Why is it that fear seems to be a reason that holds us back? Well, some people including me. Is it the fear of the unknown that makes us pause and put on hold what we really want to do? Is it the fear of rejection? The fear of taking risks. The fear of not being good enough? Fear can bring a lot to a halt.
For me, it is the fear of the unknown. I tend to shut down because I don’t know what is to come. That is why it has been taking a while with my book. I know I am good at writing and have a creative imagination and good ideas. I question everything and think of the what if’s, what if it is not good enough, what if people don’t like what I put out. Questions swimming around in my head and sometimes the fear to continue the projects I have going. Fear to put my work out and fear to fully put myself out there and do what is necessary. The fear to take the risks to get out of my comfort zone. Anyone else had or have this problem? Though there is fear within me I am still trying to overcome it. I tell myself that I must change a lot and be willing to do different things that I normally don’t do. I do feel like it is fear that is holding me back. Writing for this blog sometimes comes easy and I just write and just do. I have two books that I am working on still been a year and need to get them done and published. Want to get over the fear of being rejected and the fear of the unknown. Also, get rid of the overthinking too. Want to get rid of my fear of publishing my books and my fear of driving. I know crazy that I love to write but am scared to put some of my work out in the world. SMH. I know I have to have faith and pray the fears away.
Fears make you stop and not want to do anything. Fear has a way of getting in the way of life. Some people stay living in fear and don’t know how to get out of it. Fear can tear you down if you can’t overcome it. Being afraid can ruin your life.
Again, it can hold some back. And I don’t like that I have a little fear, but it is my life and I own it and trying to change it.
What do you think? Ever feared something in life? Do you like to take risks? Is fear getting in the way of your life? What does fear mean to you?

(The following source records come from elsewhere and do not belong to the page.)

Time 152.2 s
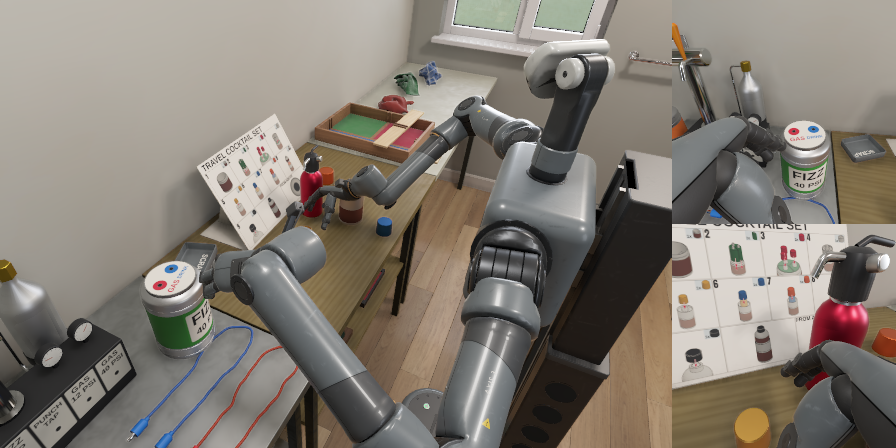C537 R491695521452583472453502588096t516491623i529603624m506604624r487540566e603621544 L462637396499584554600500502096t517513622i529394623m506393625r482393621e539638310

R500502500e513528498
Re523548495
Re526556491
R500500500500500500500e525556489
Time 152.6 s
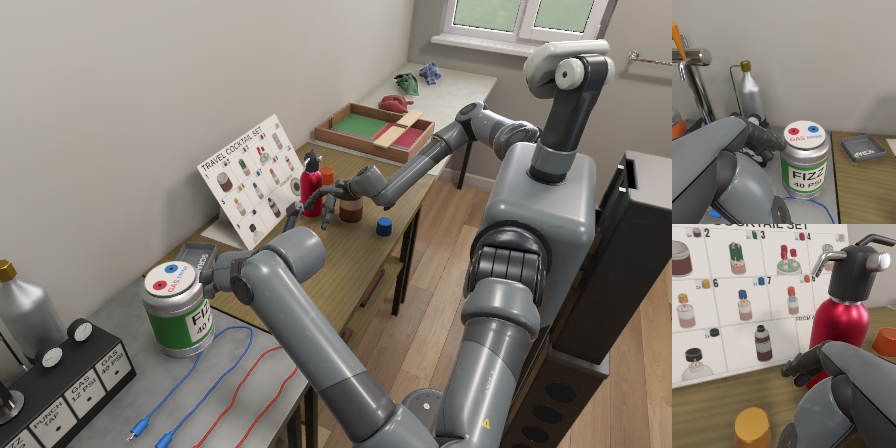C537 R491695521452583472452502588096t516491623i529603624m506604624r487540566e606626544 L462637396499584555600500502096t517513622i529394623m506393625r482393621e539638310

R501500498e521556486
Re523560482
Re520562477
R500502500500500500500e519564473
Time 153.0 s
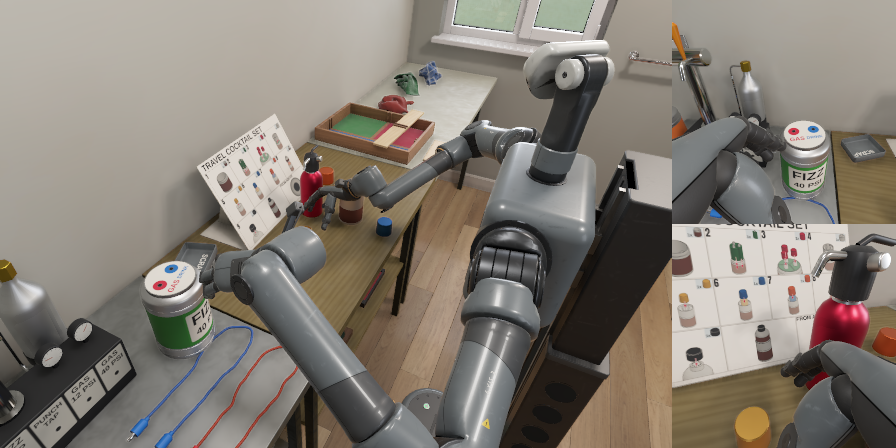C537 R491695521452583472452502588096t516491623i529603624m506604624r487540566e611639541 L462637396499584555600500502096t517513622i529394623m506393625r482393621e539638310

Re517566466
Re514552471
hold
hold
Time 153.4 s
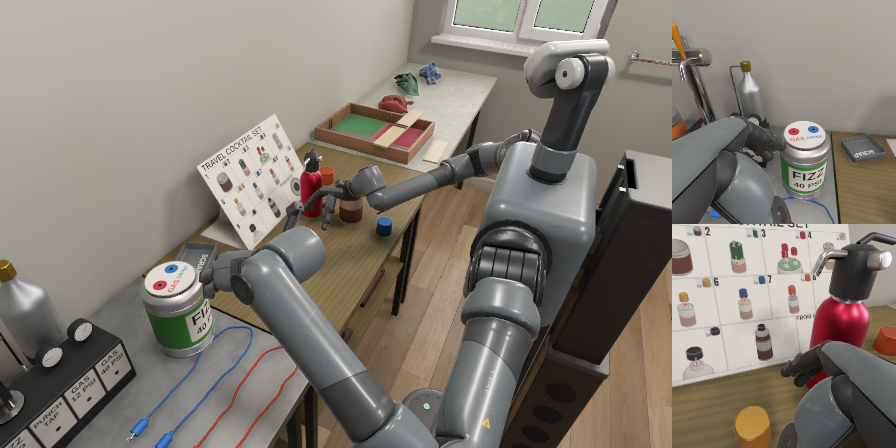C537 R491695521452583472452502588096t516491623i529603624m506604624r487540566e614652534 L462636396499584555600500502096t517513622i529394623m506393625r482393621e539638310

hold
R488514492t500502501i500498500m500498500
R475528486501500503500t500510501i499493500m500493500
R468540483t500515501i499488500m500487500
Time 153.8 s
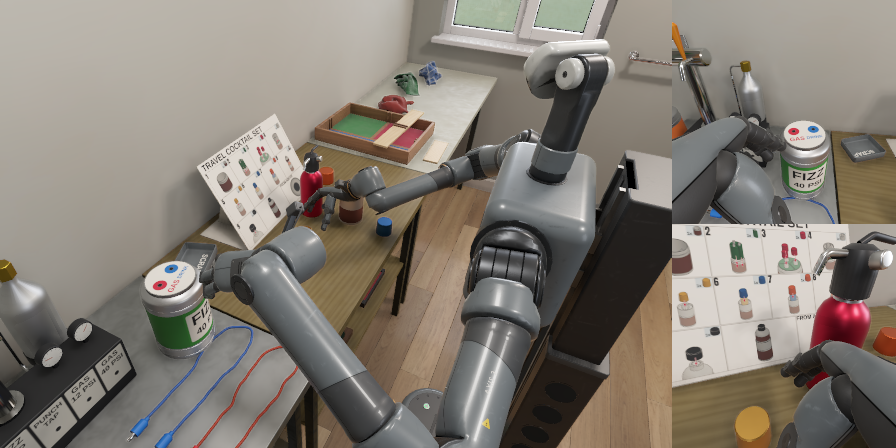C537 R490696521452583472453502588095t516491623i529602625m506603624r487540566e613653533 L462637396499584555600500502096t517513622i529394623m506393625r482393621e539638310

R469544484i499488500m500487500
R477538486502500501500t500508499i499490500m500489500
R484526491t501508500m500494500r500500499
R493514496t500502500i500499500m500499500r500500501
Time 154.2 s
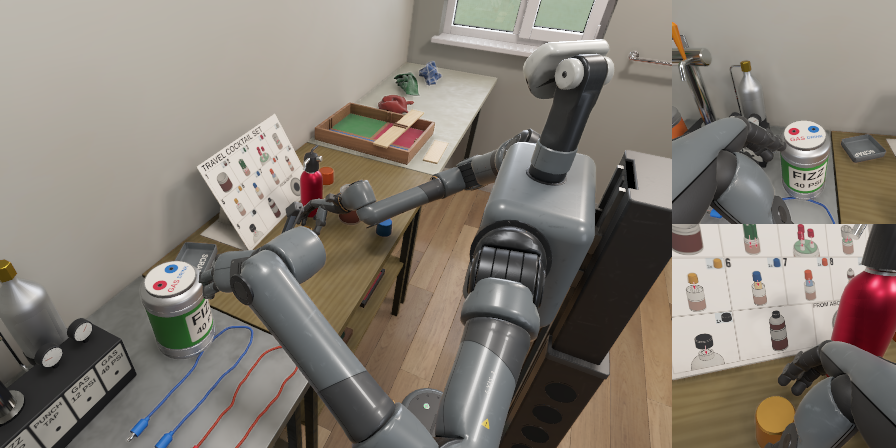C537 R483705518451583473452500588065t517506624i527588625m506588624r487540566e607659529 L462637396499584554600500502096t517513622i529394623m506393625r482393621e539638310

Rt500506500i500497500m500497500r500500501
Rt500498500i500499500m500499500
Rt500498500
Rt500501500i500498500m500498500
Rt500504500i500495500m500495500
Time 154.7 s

It is confession time and yes, I am sharing this and honestly, I don’t know if I should be embarrassed about this or not lol. Share and Confess
So, I am 34 years old next August will be the big 35, and guess what? I still do not know how to drive. Yeah, crazy right. I have a fear of driving and also being in cars, traffic period. My sister recently asked me why and what the problem is she feels me not driving is an issue. And honestly, it is kind of is I do have 2 kids and have to get around more easily. To get around I take busses and Lyfts/cabs and even in those, I am scared. She says that I am putting my life in others’ hands instead of driving myself. I feel even if you drive yourself, you are still in others’ hands because you do not know how a person will be on the road. The fear started when I was a teenager had gotten into a couple of wrecks and since then had just been scared. I have tried only twice the first time I was 26 years old and drove around the block twice and was like I am done. And the second time it was just down the street and I stopped myself and didn’t want to finish. Want to get over this fear and take those steps to learn how to drive and be confident in it. Try to tell myself to just do it but it is not easy for me. I probably get made fun of it due to my age and not being able to get anywhere I want. My kids even tell me I need to drive. It is so frustrating having this fear and I don’t know what to do about it. Want to be able to drive so I can take my kids places without paying extra for cabs and waiting for them. I am going to do some research on how I can calm myself, my mind and not think negatively when it comes to driving and cars. I kind of hate that it is this way and constantly question myself on why not just try. Why not get in a car and freaking drive ugghh I annoy myself I tell you lol.
Wanted to write this because lately, it is on my mind with a new year coming up. I would love to be able to move around more freely and want to get it done stop being scared and a baby about it. Maybe take a driving class or maybe some type of therapy I don’t know. Must figure it out seriously. HELP!
Anybody else struggling to face their fears? Care to share those fears? Any tips for me?